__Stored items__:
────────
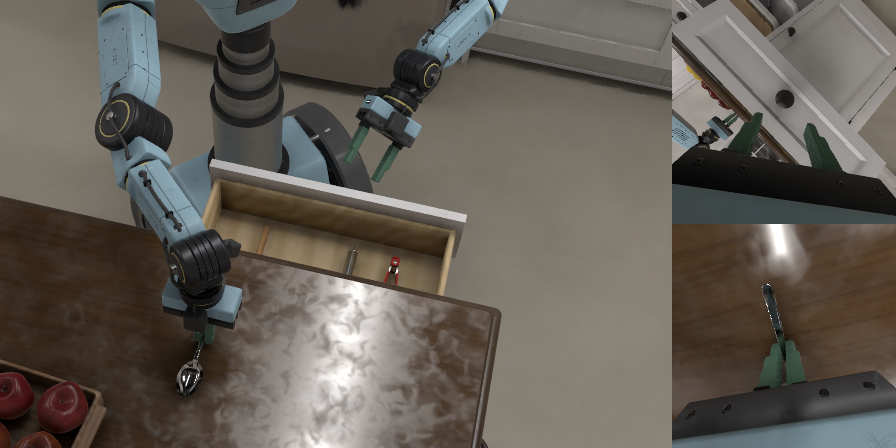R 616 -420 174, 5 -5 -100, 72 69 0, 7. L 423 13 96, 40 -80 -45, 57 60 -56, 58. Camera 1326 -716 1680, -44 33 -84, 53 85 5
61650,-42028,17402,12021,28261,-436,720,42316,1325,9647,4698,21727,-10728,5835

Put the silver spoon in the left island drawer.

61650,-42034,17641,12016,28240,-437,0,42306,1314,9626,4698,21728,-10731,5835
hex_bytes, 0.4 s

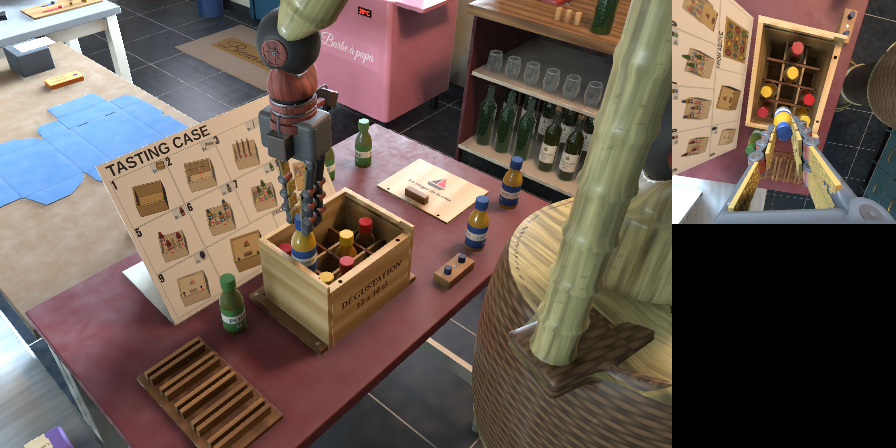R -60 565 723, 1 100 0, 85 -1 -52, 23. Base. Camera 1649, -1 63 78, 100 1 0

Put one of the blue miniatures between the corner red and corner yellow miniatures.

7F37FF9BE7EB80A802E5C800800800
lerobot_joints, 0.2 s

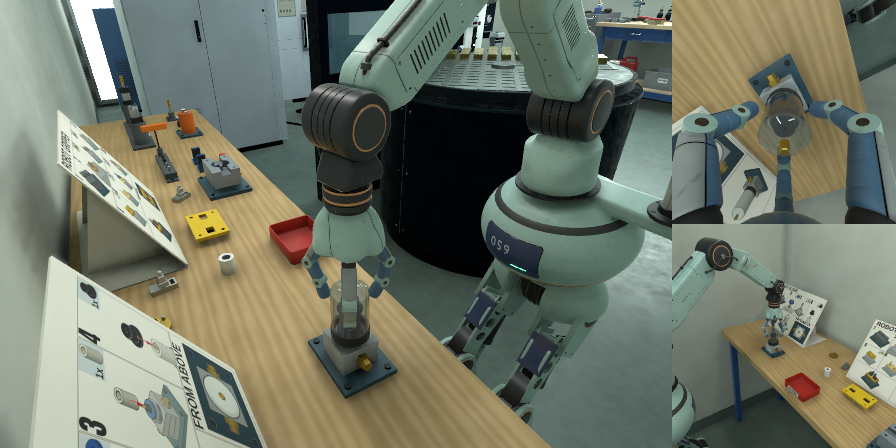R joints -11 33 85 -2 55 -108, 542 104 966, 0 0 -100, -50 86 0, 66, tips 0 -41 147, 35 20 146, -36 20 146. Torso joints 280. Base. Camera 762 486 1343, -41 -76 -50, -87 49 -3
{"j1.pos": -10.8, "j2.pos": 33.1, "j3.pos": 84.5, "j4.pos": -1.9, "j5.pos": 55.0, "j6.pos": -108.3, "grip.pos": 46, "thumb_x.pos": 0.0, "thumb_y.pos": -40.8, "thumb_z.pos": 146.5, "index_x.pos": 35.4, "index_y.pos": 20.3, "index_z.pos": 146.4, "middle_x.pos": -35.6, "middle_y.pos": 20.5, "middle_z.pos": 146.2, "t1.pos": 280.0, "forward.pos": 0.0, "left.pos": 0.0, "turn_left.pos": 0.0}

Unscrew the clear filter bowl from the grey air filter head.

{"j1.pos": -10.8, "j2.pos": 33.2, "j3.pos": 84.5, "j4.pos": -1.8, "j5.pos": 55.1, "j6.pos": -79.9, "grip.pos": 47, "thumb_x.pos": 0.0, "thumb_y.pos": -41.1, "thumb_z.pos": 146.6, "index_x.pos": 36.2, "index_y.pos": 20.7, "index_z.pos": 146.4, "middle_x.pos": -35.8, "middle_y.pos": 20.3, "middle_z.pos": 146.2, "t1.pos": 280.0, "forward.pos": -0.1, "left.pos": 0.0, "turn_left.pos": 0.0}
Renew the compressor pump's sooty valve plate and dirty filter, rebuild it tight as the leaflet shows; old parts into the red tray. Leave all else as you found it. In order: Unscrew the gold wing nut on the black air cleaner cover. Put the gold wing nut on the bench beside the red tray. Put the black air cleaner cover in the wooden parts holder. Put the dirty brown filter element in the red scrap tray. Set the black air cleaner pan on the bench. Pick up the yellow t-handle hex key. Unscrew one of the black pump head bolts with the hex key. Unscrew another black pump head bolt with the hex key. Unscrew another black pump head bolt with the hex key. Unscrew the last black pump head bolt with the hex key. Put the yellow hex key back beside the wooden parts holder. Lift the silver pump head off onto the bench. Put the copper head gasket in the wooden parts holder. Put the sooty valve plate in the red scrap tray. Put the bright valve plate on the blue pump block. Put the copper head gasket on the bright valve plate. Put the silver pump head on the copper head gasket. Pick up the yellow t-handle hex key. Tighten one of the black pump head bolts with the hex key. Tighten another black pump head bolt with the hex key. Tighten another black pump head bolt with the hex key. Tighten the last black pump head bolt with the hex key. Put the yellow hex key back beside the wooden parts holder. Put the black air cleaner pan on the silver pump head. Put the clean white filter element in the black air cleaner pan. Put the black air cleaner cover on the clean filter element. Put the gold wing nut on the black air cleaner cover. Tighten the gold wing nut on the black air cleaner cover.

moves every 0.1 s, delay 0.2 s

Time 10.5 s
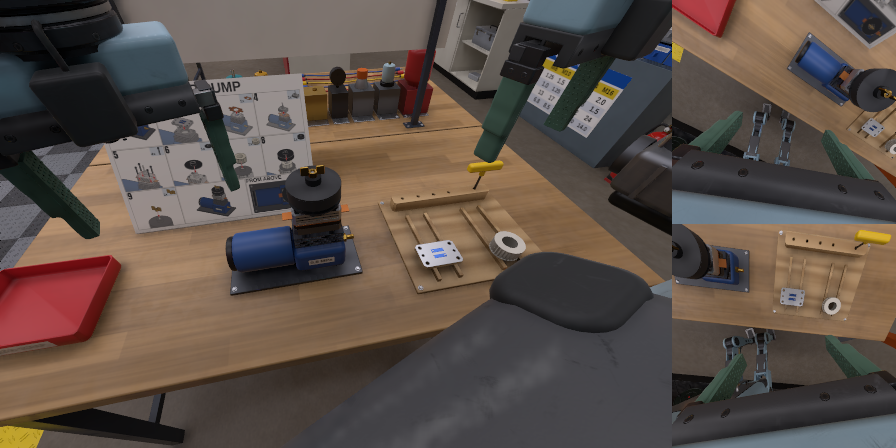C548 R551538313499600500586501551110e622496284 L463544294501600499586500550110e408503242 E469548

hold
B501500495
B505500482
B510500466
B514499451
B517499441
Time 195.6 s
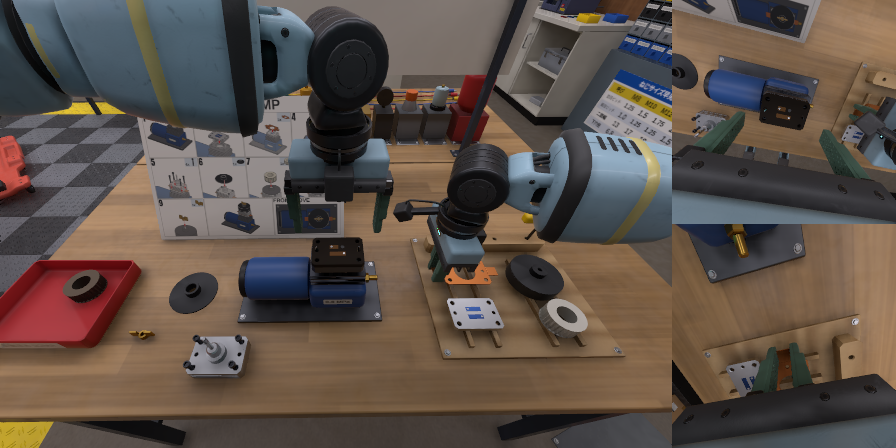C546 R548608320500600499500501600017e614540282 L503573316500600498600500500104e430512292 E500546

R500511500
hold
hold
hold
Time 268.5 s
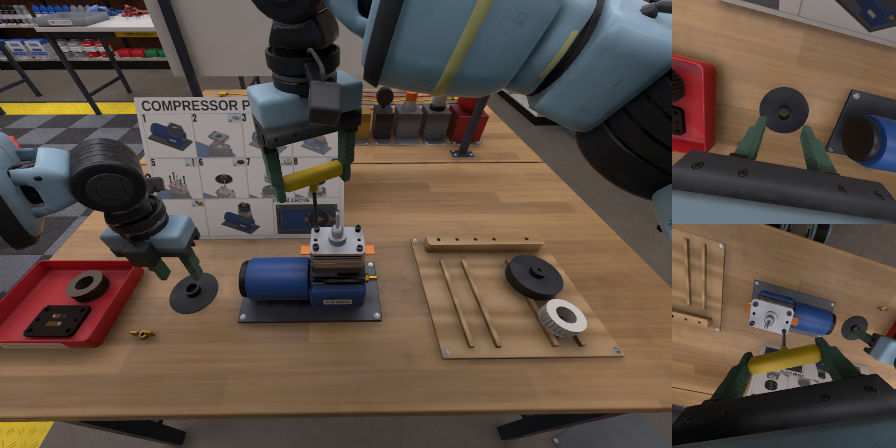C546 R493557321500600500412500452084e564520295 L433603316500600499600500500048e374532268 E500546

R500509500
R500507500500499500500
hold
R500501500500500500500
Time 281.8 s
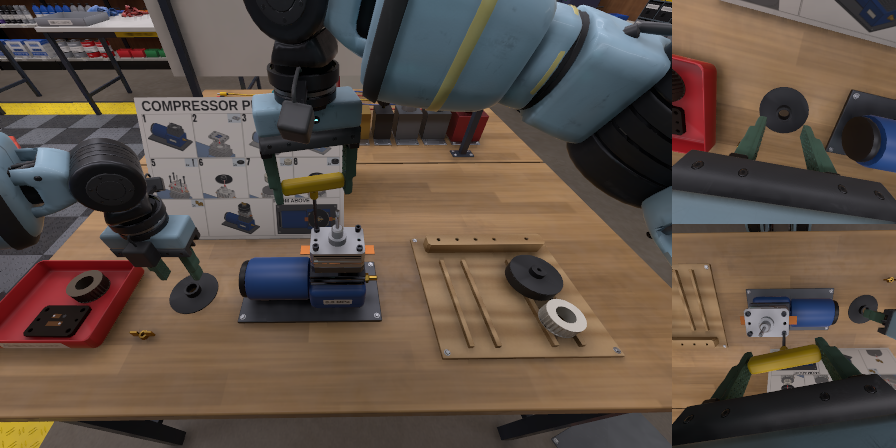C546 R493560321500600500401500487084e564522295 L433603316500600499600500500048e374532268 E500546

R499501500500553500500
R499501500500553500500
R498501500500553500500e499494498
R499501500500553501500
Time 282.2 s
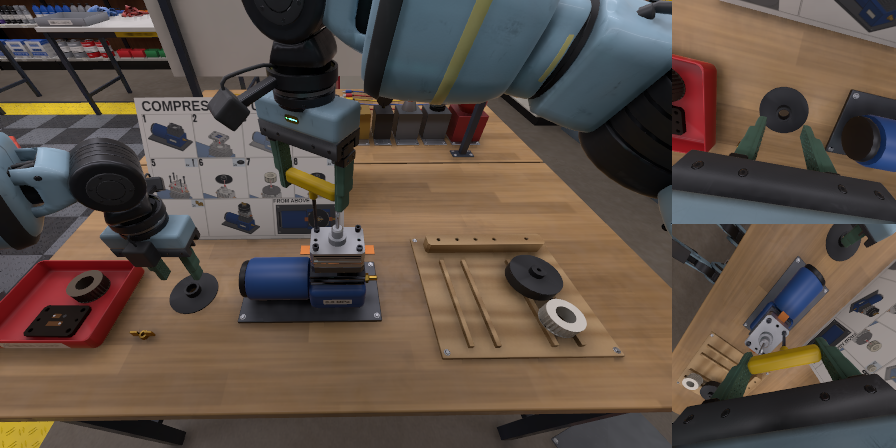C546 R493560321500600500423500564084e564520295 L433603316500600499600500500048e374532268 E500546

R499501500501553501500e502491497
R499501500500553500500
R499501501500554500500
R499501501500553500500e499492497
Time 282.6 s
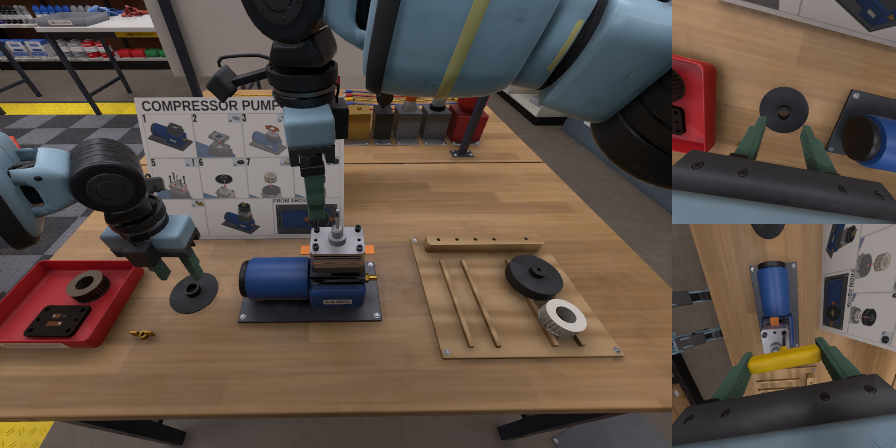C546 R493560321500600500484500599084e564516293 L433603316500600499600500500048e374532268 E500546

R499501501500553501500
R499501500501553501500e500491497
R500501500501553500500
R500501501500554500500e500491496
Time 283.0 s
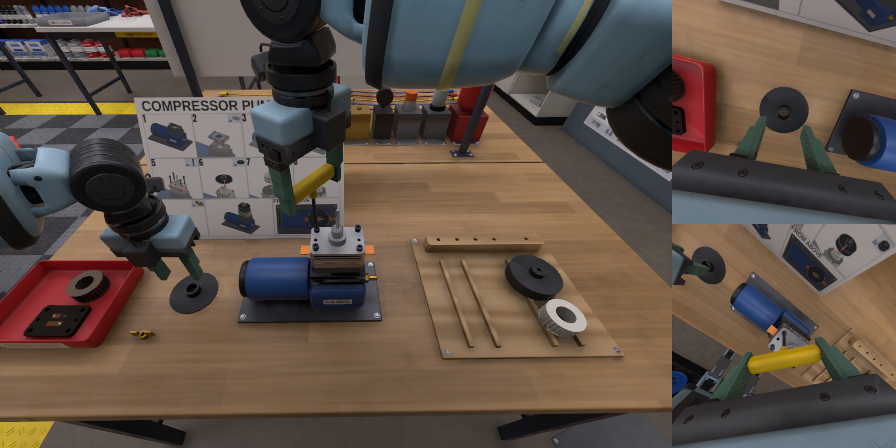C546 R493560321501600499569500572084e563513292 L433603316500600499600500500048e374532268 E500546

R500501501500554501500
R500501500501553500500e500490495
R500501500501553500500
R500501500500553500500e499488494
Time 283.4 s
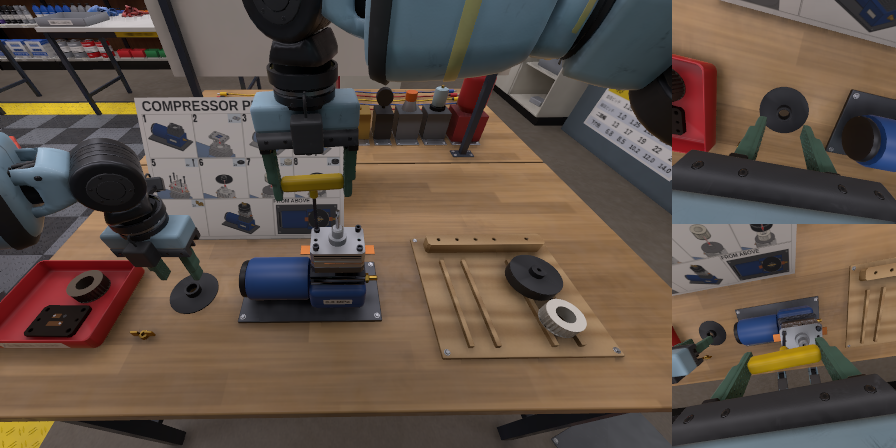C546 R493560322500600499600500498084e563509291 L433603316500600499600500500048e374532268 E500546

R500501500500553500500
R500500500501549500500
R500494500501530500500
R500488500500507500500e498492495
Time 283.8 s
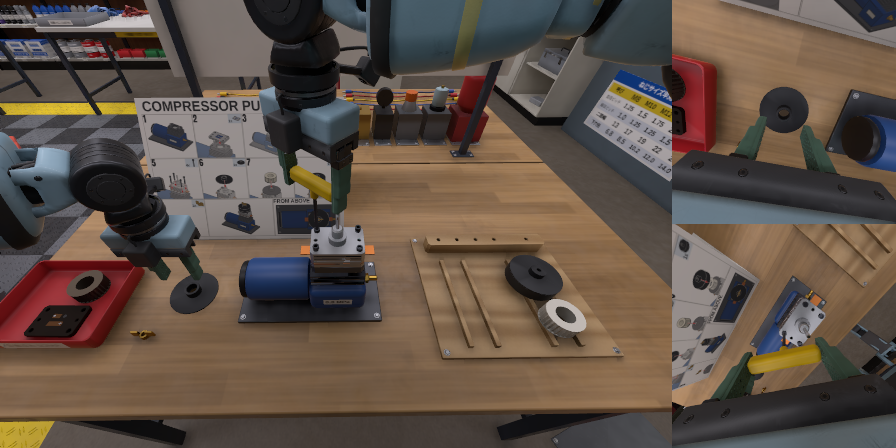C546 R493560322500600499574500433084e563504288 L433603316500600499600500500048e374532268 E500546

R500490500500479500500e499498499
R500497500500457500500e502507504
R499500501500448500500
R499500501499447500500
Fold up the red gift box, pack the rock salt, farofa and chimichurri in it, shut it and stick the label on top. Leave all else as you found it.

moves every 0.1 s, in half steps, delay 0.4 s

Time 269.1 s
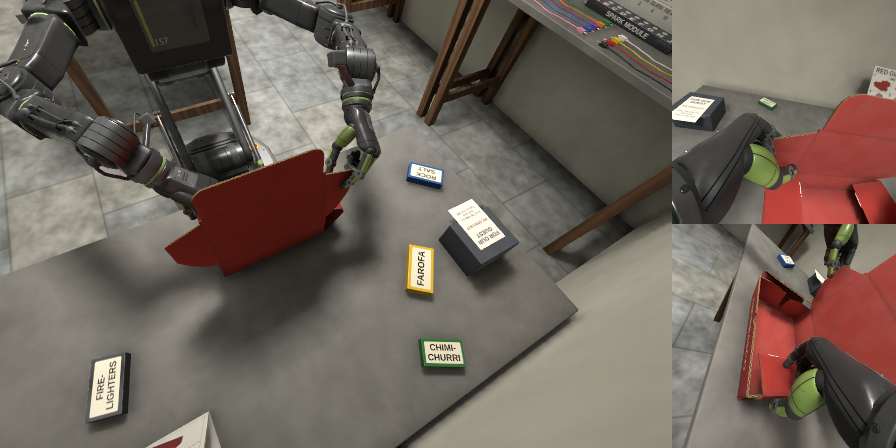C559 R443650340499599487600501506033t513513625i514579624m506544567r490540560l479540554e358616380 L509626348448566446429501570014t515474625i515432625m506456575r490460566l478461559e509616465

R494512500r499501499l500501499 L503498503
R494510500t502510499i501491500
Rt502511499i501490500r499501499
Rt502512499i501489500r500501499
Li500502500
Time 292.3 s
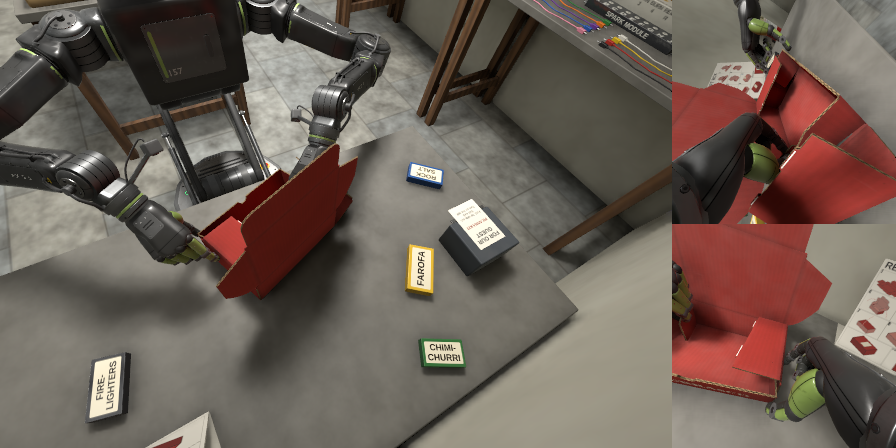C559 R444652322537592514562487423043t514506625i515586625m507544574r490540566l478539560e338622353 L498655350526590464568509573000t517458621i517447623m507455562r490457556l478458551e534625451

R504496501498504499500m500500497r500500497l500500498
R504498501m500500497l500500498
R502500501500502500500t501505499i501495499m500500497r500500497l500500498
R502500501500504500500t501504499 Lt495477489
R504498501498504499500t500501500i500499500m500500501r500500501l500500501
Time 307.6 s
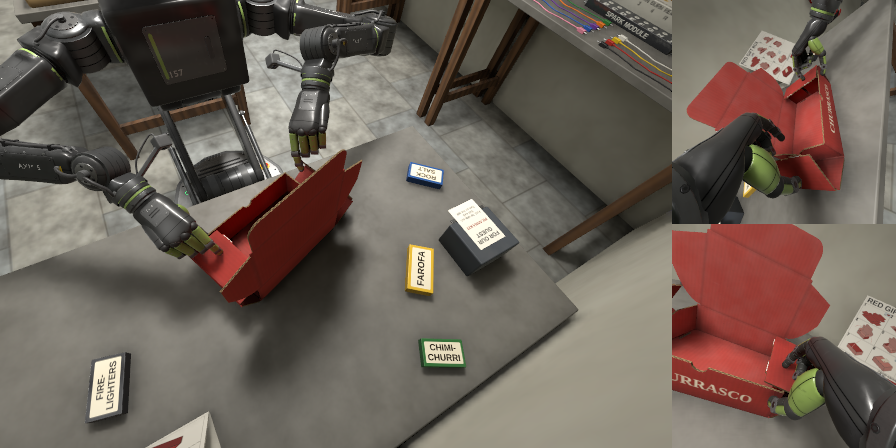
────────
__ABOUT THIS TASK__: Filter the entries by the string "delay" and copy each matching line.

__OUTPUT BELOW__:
moves every 0.1 s, delay 0.2 s
moves every 0.1 s, in half steps, delay 0.4 s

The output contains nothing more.